The use of multiple mutex can lead to a deadlock situation. Task A requests mutex X and Y, in that order. Task B requests Y and then X. Each can gain their first mutex ,but neither can obtain the second. The standard provides the function lock(X, Y, …) which waits until all the locks in the argument list are available.
The mutex header provides more classes and functions for handling race conditions so deserves careful study when using threads.
Peeking Behind the Curtains
It helps when doing multitasking to understand a little bit about what is happening behind the curtains. On Windows or Linux we are working with preemptive multitasking, in contrast to cooperative multitasking.
In the former, the system is driven by a timer interrupt to switch, using a scheduling algorithm, among the tasks running on the system. A cooperative multitasking system relies on tasks to voluntarily relinquish control so other tasks may be scheduled
The simplest preemptive scheduler is time-slicing where each task is allowed to run for a specific amount of time. If a task yields for IO, to wait on a mutex, or voluntarily, the next task is allowed to proceed. More sophisticated algorithms, even with cooperative multitasking, perform priority scheduling where a high priority task gets more time. In real-time system, tasks marked as real-time might get as much time as they need. With priority multitasking developers must assure that all tasks receive sufficient time. One reason they might not is when high priority tasks consume all the processing, starving lower priority tasks. A problem, dubbed priority inversion, can occur when a low priority task grabs a mutex preventing a higher priority task from running.
Multitasking Costs
Multitasking consumes time and memory resources. When a task swap occurs, the processor registers used by a task are pushed onto its stack. The next task’s registers are popped from that task’s stack to start it running. This obviously takes time and memory since each task must be allocated a stack. Setting the stack size is almost an art. Enough space must be allocated for the worst case number of function calls and local, stack based, variables the task might need. In addition, when an interrupt occurs to handle external events, say a serial port receives a character, the interrupt requires stack space.
The Arduino ecosystem generally does not support these forms of multitasking because the processors do not have the memory for the stacks required by multiple tasks. There are scheduler techniques usable on Arduinos that are cooperative but do not save the state of the task, pushing that burden onto the task itself. The C++ concurrency libraries are not usable since there is no underlying system to provide a multitasking API. The Arduino community has developed a large number of scheduler libraries to use on those systems.
Wrap Up
Multitasking is a useful technique for keeping the processor busy. It must be remembered that it isn’t a panacea and, as always, should be tested to make sure the overhead of multitasking isn’t costing more than it provides.
Another consideration is the impact on the organization of the code. Dividing a program into its logical parts as separate tasks can make creating, testing, and debugging the code easier. Individual developers can work more easily and independently on separate portions of the code.

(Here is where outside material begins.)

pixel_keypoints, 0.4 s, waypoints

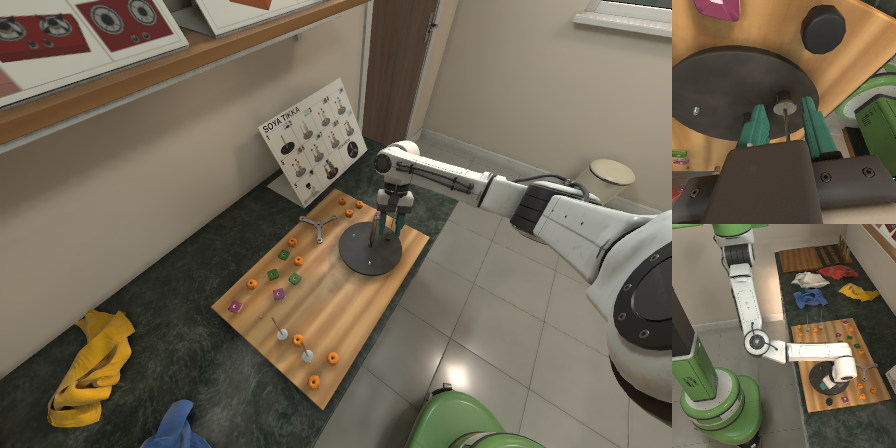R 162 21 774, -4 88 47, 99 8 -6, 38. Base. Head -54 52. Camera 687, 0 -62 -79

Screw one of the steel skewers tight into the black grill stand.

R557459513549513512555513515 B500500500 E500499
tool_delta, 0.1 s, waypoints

Even a single individual, like myself, finds it easier to concentrate on the the code for a specific task while ignoring other processes.

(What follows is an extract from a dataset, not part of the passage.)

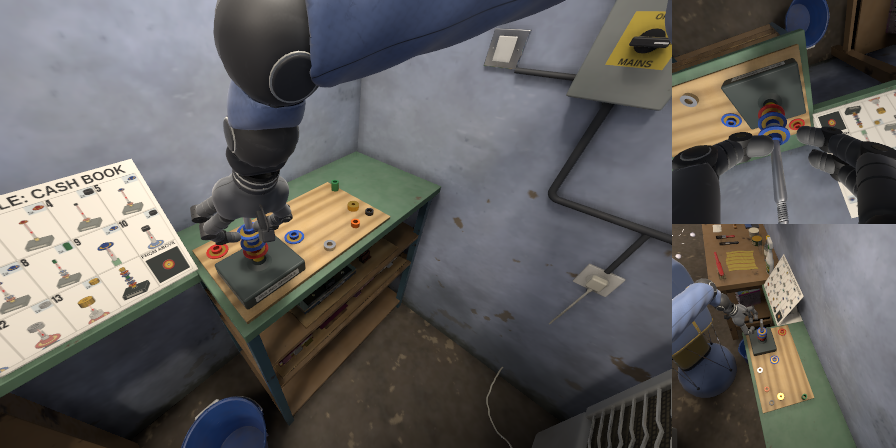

I’ve only touched on the complex requirements for creating a multitasking system. There are many other C++ capabilities available for working with tasks, including safely coordinating their activities and transferring data among them. Once you start hacking with larger code bases, breaking the code into multiple tasks may prove beneficial for your system and sanity.
Notes:
The thread_guard class is from Bjarne Stroustrup, “The C++ Programming Language”, 4th Edition. Read this book for all you ever want to know about C++.
 
            
 
 
    									 
    									 
    									 
    									 
			 
			 
			 
			 
			 
			 
			 
			 
			 
			
One (virtually lost) paradigm for multitasking programming is that of Occam -2 as used on the Inmos Transputer in the mid-80s to early 90s. Here, the concepts of parallel (including multicore) execution, sequential execution, synchronous channel communications and channel selection were built into the language constructs.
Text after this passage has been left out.